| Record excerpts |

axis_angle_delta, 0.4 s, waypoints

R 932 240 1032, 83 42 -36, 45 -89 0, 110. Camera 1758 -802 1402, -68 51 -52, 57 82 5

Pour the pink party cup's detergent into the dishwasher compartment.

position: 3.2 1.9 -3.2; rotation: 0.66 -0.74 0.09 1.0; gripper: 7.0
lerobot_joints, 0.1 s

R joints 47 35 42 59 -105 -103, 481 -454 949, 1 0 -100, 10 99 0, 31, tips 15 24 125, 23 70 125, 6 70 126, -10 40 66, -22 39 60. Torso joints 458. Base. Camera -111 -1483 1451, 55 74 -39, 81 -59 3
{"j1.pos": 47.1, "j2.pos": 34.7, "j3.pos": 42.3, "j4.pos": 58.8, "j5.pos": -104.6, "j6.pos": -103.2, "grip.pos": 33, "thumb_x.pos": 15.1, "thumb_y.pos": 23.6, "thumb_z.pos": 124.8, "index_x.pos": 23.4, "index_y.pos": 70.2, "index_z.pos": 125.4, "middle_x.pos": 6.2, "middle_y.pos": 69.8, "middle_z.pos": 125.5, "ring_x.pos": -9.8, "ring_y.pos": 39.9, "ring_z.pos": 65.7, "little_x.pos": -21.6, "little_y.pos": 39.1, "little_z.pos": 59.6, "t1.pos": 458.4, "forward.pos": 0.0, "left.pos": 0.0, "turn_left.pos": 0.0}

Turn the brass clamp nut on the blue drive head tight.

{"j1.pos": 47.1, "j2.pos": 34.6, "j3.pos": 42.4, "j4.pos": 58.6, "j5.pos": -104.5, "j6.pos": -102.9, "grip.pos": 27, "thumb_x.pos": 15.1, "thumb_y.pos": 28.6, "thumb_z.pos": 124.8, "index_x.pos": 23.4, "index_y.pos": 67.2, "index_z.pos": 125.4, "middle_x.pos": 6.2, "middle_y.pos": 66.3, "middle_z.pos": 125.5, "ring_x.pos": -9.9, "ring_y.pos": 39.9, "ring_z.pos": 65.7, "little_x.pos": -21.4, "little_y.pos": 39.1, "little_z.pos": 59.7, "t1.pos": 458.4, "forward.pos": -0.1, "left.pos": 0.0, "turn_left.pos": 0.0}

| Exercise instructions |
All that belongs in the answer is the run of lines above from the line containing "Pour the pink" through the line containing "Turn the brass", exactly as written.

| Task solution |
Pour the pink party cup's detergent into the dishwasher compartment.

position: 3.2 1.9 -3.2; rotation: 0.66 -0.74 0.09 1.0; gripper: 7.0
lerobot_joints, 0.1 s

R joints 47 35 42 59 -105 -103, 481 -454 949, 1 0 -100, 10 99 0, 31, tips 15 24 125, 23 70 125, 6 70 126, -10 40 66, -22 39 60. Torso joints 458. Base. Camera -111 -1483 1451, 55 74 -39, 81 -59 3
{"j1.pos": 47.1, "j2.pos": 34.7, "j3.pos": 42.3, "j4.pos": 58.8, "j5.pos": -104.6, "j6.pos": -103.2, "grip.pos": 33, "thumb_x.pos": 15.1, "thumb_y.pos": 23.6, "thumb_z.pos": 124.8, "index_x.pos": 23.4, "index_y.pos": 70.2, "index_z.pos": 125.4, "middle_x.pos": 6.2, "middle_y.pos": 69.8, "middle_z.pos": 125.5, "ring_x.pos": -9.8, "ring_y.pos": 39.9, "ring_z.pos": 65.7, "little_x.pos": -21.6, "little_y.pos": 39.1, "little_z.pos": 59.6, "t1.pos": 458.4, "forward.pos": 0.0, "left.pos": 0.0, "turn_left.pos": 0.0}

Turn the brass clamp nut on the blue drive head tight.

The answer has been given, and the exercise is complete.